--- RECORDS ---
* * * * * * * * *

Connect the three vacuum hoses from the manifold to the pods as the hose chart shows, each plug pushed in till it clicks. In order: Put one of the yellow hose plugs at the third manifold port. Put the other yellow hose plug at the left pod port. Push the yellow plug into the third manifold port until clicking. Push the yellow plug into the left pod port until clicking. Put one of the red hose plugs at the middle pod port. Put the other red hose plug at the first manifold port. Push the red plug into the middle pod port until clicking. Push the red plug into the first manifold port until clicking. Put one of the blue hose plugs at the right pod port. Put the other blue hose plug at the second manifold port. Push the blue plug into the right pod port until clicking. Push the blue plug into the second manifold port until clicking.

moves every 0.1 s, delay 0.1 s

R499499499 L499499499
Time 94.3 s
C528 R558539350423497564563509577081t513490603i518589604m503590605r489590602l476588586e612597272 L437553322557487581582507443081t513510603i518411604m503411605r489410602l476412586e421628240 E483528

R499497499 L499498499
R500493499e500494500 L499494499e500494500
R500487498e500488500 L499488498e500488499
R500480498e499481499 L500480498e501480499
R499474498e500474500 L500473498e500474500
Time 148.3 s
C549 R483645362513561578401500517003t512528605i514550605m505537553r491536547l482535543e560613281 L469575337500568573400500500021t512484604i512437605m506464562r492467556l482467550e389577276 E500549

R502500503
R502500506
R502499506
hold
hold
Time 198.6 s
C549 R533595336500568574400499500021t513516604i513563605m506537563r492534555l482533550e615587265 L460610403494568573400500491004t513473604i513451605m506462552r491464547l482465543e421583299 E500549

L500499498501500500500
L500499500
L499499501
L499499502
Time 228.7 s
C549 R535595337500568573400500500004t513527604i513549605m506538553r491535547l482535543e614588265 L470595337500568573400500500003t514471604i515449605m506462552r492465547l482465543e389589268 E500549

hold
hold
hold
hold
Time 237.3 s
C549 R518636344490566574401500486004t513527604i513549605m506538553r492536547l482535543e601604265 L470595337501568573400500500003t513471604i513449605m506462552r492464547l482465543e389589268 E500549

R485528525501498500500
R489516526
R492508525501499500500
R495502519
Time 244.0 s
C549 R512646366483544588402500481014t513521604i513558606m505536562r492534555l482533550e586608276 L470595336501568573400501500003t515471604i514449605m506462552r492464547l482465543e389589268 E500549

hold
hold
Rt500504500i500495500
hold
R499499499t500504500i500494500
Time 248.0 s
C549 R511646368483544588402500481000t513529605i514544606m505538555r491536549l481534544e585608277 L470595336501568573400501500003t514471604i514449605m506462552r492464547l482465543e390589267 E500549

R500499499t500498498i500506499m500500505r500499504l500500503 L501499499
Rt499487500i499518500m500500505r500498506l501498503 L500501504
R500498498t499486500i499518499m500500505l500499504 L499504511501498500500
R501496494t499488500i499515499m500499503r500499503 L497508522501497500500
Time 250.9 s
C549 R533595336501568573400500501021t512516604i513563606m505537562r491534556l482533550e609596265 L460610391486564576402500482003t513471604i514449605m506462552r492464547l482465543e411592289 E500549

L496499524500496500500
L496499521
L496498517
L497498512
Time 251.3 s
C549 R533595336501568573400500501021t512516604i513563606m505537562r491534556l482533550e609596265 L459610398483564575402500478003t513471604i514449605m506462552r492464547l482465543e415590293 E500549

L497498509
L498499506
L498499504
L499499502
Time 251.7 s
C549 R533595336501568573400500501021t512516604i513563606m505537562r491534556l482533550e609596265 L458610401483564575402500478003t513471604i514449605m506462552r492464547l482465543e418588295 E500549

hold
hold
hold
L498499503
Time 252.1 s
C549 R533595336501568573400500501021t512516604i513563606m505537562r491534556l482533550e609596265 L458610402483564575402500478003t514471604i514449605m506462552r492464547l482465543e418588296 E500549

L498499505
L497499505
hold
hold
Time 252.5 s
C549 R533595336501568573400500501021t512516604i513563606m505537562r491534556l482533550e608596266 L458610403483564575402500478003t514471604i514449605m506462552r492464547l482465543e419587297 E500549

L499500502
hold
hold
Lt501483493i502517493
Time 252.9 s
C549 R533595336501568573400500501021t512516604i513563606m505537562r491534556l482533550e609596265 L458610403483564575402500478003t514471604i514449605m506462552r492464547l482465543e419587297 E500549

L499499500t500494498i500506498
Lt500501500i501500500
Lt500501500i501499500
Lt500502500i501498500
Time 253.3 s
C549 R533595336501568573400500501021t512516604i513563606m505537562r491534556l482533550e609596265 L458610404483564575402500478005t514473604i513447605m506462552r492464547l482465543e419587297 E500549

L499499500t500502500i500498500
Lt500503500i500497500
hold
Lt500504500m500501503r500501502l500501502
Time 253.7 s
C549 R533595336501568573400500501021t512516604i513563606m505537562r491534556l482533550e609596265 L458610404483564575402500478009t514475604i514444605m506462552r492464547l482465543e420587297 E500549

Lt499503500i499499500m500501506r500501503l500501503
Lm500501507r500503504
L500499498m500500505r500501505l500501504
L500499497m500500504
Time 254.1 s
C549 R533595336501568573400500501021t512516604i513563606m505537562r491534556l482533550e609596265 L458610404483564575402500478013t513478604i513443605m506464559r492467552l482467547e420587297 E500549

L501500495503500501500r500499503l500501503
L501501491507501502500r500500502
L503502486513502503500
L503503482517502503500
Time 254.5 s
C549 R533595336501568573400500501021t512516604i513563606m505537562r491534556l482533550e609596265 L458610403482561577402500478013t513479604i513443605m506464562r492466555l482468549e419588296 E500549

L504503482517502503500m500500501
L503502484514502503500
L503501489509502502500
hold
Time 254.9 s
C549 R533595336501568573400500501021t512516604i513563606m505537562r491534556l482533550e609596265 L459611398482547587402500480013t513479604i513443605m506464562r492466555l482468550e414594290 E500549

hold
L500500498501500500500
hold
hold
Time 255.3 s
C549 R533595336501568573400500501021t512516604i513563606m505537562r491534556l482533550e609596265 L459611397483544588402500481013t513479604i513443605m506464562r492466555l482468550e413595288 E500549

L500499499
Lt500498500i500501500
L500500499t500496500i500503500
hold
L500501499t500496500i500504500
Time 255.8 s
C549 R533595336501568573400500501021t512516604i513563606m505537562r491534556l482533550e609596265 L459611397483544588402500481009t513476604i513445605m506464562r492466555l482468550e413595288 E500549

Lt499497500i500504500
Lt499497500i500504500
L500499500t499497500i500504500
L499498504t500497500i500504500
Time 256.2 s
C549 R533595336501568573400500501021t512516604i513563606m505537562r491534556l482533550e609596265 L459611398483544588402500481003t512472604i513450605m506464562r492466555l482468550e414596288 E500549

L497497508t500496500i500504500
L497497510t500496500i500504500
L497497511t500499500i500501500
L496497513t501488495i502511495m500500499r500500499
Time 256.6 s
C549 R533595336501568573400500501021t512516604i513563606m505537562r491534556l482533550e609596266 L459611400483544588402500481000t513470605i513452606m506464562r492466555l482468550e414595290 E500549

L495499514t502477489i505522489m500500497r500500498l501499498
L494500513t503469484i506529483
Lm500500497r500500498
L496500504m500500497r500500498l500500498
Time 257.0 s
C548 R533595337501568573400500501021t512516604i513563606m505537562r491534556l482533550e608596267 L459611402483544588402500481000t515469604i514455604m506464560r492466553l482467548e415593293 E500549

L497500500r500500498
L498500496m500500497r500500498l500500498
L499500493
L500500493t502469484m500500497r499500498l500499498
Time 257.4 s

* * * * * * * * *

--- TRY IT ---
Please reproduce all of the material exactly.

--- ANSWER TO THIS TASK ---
Connect the three vacuum hoses from the manifold to the pods as the hose chart shows, each plug pushed in till it clicks. In order: Put one of the yellow hose plugs at the third manifold port. Put the other yellow hose plug at the left pod port. Push the yellow plug into the third manifold port until clicking. Push the yellow plug into the left pod port until clicking. Put one of the red hose plugs at the middle pod port. Put the other red hose plug at the first manifold port. Push the red plug into the middle pod port until clicking. Push the red plug into the first manifold port until clicking. Put one of the blue hose plugs at the right pod port. Put the other blue hose plug at the second manifold port. Push the blue plug into the right pod port until clicking. Push the blue plug into the second manifold port until clicking.

moves every 0.1 s, delay 0.1 s

R499499499 L499499499
Time 94.3 s
C528 R558539350423497564563509577081t513490603i518589604m503590605r489590602l476588586e612597272 L437553322557487581582507443081t513510603i518411604m503411605r489410602l476412586e421628240 E483528

R499497499 L499498499
R500493499e500494500 L499494499e500494500
R500487498e500488500 L499488498e500488499
R500480498e499481499 L500480498e501480499
R499474498e500474500 L500473498e500474500
Time 148.3 s
C549 R483645362513561578401500517003t512528605i514550605m505537553r491536547l482535543e560613281 L469575337500568573400500500021t512484604i512437605m506464562r492467556l482467550e389577276 E500549

R502500503
R502500506
R502499506
hold
hold
Time 198.6 s
C549 R533595336500568574400499500021t513516604i513563605m506537563r492534555l482533550e615587265 L460610403494568573400500491004t513473604i513451605m506462552r491464547l482465543e421583299 E500549

L500499498501500500500
L500499500
L499499501
L499499502
Time 228.7 s
C549 R535595337500568573400500500004t513527604i513549605m506538553r491535547l482535543e614588265 L470595337500568573400500500003t514471604i515449605m506462552r492465547l482465543e389589268 E500549

hold
hold
hold
hold
Time 237.3 s
C549 R518636344490566574401500486004t513527604i513549605m506538553r492536547l482535543e601604265 L470595337501568573400500500003t513471604i513449605m506462552r492464547l482465543e389589268 E500549

R485528525501498500500
R489516526
R492508525501499500500
R495502519
Time 244.0 s
C549 R512646366483544588402500481014t513521604i513558606m505536562r492534555l482533550e586608276 L470595336501568573400501500003t515471604i514449605m506462552r492464547l482465543e389589268 E500549

hold
hold
Rt500504500i500495500
hold
R499499499t500504500i500494500
Time 248.0 s
C549 R511646368483544588402500481000t513529605i514544606m505538555r491536549l481534544e585608277 L470595336501568573400501500003t514471604i514449605m506462552r492464547l482465543e390589267 E500549

R500499499t500498498i500506499m500500505r500499504l500500503 L501499499
Rt499487500i499518500m500500505r500498506l501498503 L500501504
R500498498t499486500i499518499m500500505l500499504 L499504511501498500500
R501496494t499488500i499515499m500499503r500499503 L497508522501497500500
Time 250.9 s
C549 R533595336501568573400500501021t512516604i513563606m505537562r491534556l482533550e609596265 L460610391486564576402500482003t513471604i514449605m506462552r492464547l482465543e411592289 E500549

L496499524500496500500
L496499521
L496498517
L497498512
Time 251.3 s
C549 R533595336501568573400500501021t512516604i513563606m505537562r491534556l482533550e609596265 L459610398483564575402500478003t513471604i514449605m506462552r492464547l482465543e415590293 E500549

L497498509
L498499506
L498499504
L499499502
Time 251.7 s
C549 R533595336501568573400500501021t512516604i513563606m505537562r491534556l482533550e609596265 L458610401483564575402500478003t513471604i514449605m506462552r492464547l482465543e418588295 E500549

hold
hold
hold
L498499503
Time 252.1 s
C549 R533595336501568573400500501021t512516604i513563606m505537562r491534556l482533550e609596265 L458610402483564575402500478003t514471604i514449605m506462552r492464547l482465543e418588296 E500549

L498499505
L497499505
hold
hold
Time 252.5 s
C549 R533595336501568573400500501021t512516604i513563606m505537562r491534556l482533550e608596266 L458610403483564575402500478003t514471604i514449605m506462552r492464547l482465543e419587297 E500549

L499500502
hold
hold
Lt501483493i502517493
Time 252.9 s
C549 R533595336501568573400500501021t512516604i513563606m505537562r491534556l482533550e609596265 L458610403483564575402500478003t514471604i514449605m506462552r492464547l482465543e419587297 E500549

L499499500t500494498i500506498
Lt500501500i501500500
Lt500501500i501499500
Lt500502500i501498500
Time 253.3 s
C549 R533595336501568573400500501021t512516604i513563606m505537562r491534556l482533550e609596265 L458610404483564575402500478005t514473604i513447605m506462552r492464547l482465543e419587297 E500549

L499499500t500502500i500498500
Lt500503500i500497500
hold
Lt500504500m500501503r500501502l500501502
Time 253.7 s
C549 R533595336501568573400500501021t512516604i513563606m505537562r491534556l482533550e609596265 L458610404483564575402500478009t514475604i514444605m506462552r492464547l482465543e420587297 E500549

Lt499503500i499499500m500501506r500501503l500501503
Lm500501507r500503504
L500499498m500500505r500501505l500501504
L500499497m500500504
Time 254.1 s
C549 R533595336501568573400500501021t512516604i513563606m505537562r491534556l482533550e609596265 L458610404483564575402500478013t513478604i513443605m506464559r492467552l482467547e420587297 E500549

L501500495503500501500r500499503l500501503
L501501491507501502500r500500502
L503502486513502503500
L503503482517502503500
Time 254.5 s
C549 R533595336501568573400500501021t512516604i513563606m505537562r491534556l482533550e609596265 L458610403482561577402500478013t513479604i513443605m506464562r492466555l482468549e419588296 E500549

L504503482517502503500m500500501
L503502484514502503500
L503501489509502502500
hold
Time 254.9 s
C549 R533595336501568573400500501021t512516604i513563606m505537562r491534556l482533550e609596265 L459611398482547587402500480013t513479604i513443605m506464562r492466555l482468550e414594290 E500549

hold
L500500498501500500500
hold
hold
Time 255.3 s
C549 R533595336501568573400500501021t512516604i513563606m505537562r491534556l482533550e609596265 L459611397483544588402500481013t513479604i513443605m506464562r492466555l482468550e413595288 E500549

L500499499
Lt500498500i500501500
L500500499t500496500i500503500
hold
L500501499t500496500i500504500
Time 255.8 s
C549 R533595336501568573400500501021t512516604i513563606m505537562r491534556l482533550e609596265 L459611397483544588402500481009t513476604i513445605m506464562r492466555l482468550e413595288 E500549

Lt499497500i500504500
Lt499497500i500504500
L500499500t499497500i500504500
L499498504t500497500i500504500
Time 256.2 s
C549 R533595336501568573400500501021t512516604i513563606m505537562r491534556l482533550e609596265 L459611398483544588402500481003t512472604i513450605m506464562r492466555l482468550e414596288 E500549

L497497508t500496500i500504500
L497497510t500496500i500504500
L497497511t500499500i500501500
L496497513t501488495i502511495m500500499r500500499
Time 256.6 s
C549 R533595336501568573400500501021t512516604i513563606m505537562r491534556l482533550e609596266 L459611400483544588402500481000t513470605i513452606m506464562r492466555l482468550e414595290 E500549

L495499514t502477489i505522489m500500497r500500498l501499498
L494500513t503469484i506529483
Lm500500497r500500498
L496500504m500500497r500500498l500500498
Time 257.0 s
C548 R533595337501568573400500501021t512516604i513563606m505537562r491534556l482533550e608596267 L459611402483544588402500481000t515469604i514455604m506464560r492466553l482467548e415593293 E500549

L497500500r500500498
L498500496m500500497r500500498l500500498
L499500493
L500500493t502469484m500500497r499500498l500499498
Time 257.4 s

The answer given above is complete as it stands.